Para pessoas que lutam com um ciclo de pensamentos negativos logo antes de dormir, assistir a certos tipos de programas de TV ou filmes ou ler algo relaxante em um tablet pode ser benéfico.

O conteúdo deve ser envolvente o suficiente para distrair dos pensamentos negativos, mas chato o suficiente para não mantê-los acordados.

O “ponto ideal” parece ser algo positivo e familiar, como uma comédia roteirizada, disse Aric Prather, psicólogo da Universidade da Califórnia, São Francisco, que trata insônia. O “matador de ruminação preferido” para um de seus pacientes, diz Prather, é “It’s Always Sunny in Philadelphia” (Está Sempre Ensolarado na Philadelphia).

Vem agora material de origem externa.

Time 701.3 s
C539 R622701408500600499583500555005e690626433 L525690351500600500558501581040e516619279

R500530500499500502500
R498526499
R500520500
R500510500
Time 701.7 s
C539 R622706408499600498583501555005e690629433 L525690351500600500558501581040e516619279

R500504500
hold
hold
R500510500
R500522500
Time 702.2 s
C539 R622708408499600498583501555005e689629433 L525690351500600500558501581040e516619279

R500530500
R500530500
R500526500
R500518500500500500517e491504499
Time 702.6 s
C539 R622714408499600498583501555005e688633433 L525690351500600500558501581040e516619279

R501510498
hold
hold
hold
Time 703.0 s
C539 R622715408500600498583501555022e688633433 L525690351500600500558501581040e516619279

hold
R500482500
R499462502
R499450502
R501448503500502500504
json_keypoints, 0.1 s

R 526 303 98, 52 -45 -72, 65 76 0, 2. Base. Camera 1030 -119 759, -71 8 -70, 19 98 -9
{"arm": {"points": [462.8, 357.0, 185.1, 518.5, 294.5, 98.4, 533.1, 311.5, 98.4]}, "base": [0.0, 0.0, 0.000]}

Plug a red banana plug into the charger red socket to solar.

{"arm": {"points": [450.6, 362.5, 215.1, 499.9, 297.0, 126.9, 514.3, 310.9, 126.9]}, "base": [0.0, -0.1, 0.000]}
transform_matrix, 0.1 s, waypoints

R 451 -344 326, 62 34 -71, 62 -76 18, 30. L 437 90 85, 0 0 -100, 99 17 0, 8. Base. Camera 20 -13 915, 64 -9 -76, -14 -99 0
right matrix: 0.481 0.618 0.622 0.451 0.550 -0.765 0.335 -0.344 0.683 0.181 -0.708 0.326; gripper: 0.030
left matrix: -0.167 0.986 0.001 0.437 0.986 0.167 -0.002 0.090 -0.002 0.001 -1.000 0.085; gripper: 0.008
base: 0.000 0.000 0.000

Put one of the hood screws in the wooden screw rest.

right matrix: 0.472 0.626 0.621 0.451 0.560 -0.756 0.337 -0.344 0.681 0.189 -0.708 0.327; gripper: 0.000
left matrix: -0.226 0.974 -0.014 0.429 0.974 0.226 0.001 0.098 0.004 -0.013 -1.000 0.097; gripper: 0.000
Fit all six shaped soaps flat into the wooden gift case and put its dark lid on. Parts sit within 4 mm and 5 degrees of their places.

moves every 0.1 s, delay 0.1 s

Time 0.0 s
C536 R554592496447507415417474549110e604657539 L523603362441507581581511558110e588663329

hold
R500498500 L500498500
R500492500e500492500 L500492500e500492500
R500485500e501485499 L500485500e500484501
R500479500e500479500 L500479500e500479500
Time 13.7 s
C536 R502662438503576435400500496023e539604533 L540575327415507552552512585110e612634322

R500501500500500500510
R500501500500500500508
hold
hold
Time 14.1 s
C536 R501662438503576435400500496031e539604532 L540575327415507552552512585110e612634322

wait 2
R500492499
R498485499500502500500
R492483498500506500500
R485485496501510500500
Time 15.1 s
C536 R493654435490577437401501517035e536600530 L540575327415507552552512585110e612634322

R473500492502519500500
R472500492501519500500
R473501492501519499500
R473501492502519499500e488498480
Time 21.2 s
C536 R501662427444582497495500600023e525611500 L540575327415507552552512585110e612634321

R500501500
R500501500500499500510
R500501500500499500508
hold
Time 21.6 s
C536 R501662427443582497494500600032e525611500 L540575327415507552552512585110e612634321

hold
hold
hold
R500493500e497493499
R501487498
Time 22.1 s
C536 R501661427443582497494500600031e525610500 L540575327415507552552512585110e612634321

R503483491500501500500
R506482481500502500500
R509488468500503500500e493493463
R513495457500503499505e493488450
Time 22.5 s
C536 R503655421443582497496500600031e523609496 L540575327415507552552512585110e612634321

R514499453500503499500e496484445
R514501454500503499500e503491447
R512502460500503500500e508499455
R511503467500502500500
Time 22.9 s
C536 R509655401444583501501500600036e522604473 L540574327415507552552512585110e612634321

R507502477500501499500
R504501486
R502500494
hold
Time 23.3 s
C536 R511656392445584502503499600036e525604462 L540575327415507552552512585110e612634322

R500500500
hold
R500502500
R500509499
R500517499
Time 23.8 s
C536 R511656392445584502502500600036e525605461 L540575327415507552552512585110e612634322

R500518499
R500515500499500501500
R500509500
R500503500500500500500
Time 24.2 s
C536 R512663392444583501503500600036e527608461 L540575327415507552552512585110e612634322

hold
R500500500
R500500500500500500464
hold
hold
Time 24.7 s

Independentemente do que você decidir ler ou assistir, tente evitar fazê-lo na sua cama. Essa separação ajuda seu cérebro a associar sua cama a uma coisa —sono, diz Hartstein.

Por fim, você pode descobrir que o uso da tela não está afetando seu sono, acrescenta Hartstein. Nesse caso, ela vê pouca razão para reduzir.

“Se você consegue adormecer rapidamente, dorme bem durante a noite e se sente descansado no dia seguinte, então isso é ótimo”, diz ela. “Você não precisa ajustar constantemente seus comportamentos.”